Accélérer le processus d’hypnose ? Techniques de langage et inductions hypnotiques (A Garnier)

    Avec l’accord d’Antoine Garnier et de Molton Spimoza, je retranscris ci-dessous des échanges extrêmement intéressants sur le sujet des techniques de suggestion pour accélérer le processus d’induction de l’hypnose, et le choix des mots que cela nécessite. Antoine Garnier répond généreusement à ces questions, suite à cet article publié par Molton Spimoza sur son forum de discussion Principa Hypnotica.

    Traduction : « Maintenant, trop d’entre nous ont le sentiment que nous devons employer un certain rituel traditionnel pour développer de la transe. Combien de choses devez-vous dire à un patient pour lui demander de développer un état de transe ? Le patient vient dans votre cabinet pour une hypnothérapie.
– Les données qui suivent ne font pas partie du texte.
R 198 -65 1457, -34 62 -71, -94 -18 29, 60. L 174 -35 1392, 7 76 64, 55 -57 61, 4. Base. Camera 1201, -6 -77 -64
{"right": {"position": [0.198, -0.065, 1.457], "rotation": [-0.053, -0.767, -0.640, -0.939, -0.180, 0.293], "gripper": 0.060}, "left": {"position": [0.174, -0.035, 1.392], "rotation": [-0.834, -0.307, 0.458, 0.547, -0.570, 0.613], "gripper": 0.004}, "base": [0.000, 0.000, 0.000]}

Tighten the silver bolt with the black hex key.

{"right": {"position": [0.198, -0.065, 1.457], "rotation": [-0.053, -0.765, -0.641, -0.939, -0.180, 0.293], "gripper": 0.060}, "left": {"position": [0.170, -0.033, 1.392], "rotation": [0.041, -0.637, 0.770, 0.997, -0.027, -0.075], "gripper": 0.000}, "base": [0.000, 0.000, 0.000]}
Aurez-vous vraiment besoin de lui dire que vous allez employer l’hypnose si c’est la raison pour laquelle il est venu vous voir ? Il le sait déjà.
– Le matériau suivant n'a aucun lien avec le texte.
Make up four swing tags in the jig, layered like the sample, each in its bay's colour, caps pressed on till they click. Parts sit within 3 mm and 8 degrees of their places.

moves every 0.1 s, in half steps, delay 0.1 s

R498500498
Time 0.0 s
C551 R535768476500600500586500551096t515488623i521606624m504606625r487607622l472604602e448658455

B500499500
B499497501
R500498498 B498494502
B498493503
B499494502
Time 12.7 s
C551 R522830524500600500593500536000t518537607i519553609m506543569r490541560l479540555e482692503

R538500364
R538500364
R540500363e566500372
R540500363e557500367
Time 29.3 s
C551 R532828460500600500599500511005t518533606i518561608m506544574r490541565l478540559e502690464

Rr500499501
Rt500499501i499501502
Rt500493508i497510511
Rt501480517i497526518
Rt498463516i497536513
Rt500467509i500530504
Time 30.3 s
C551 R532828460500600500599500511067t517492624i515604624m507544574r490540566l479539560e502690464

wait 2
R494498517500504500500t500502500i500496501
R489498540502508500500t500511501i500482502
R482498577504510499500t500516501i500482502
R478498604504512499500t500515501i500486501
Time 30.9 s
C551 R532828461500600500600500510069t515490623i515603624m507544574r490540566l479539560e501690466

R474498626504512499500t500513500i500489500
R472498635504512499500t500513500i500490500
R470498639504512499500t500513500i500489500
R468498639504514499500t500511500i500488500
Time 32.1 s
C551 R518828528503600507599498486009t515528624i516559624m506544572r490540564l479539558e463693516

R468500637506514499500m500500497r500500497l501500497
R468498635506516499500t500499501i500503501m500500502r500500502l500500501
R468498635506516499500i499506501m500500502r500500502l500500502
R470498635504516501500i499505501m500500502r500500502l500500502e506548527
    Il sait pourquoi il est venu, et vous savez pourquoi il est venu, et vous n’avez vraiment pas besoin d’explications générales sur ce pourquoi il est venu… » (Milton Erickson)

    Prendre le temps d’accélérer le processus d’induction…

    S’en suivent plusieurs échanges sur la notion de rapidité et du temps nécessaire pour induire l’hypnose.

    Antoine Garnier : Je crois qu’il est de toute façon toujours bon de « prendre le temps ». Mais ce temps peut finalement aussi bien être 1 minute que 1 heure.

    L’important, c’est que si rapidité il y a, elle soit du côté du sujet et non pas le fait d’une précipitation de l’opérateur, d’un empressement susceptible d’ajouter une pression, donc d’exercer une résistance, donc de ralentir les réponses du sujet.

    Parfois, dans des circonstances où on manque de temps, on peut faire de bien meilleures séances, mais non pas du fait d’un stress ajouté, mais plutôt parce qu’on élimine le superflu et qu’on va à l’essentiel, et qu’on fait preuve d’une énergie plus entraînante…

    Mais quand il s’agit d’approfondir certaines dimensions de l’hypnose, avec beaucoup de sujets, la notion de temps ne sera pas négociable. C’est comme pour apprendre à jouer du violon.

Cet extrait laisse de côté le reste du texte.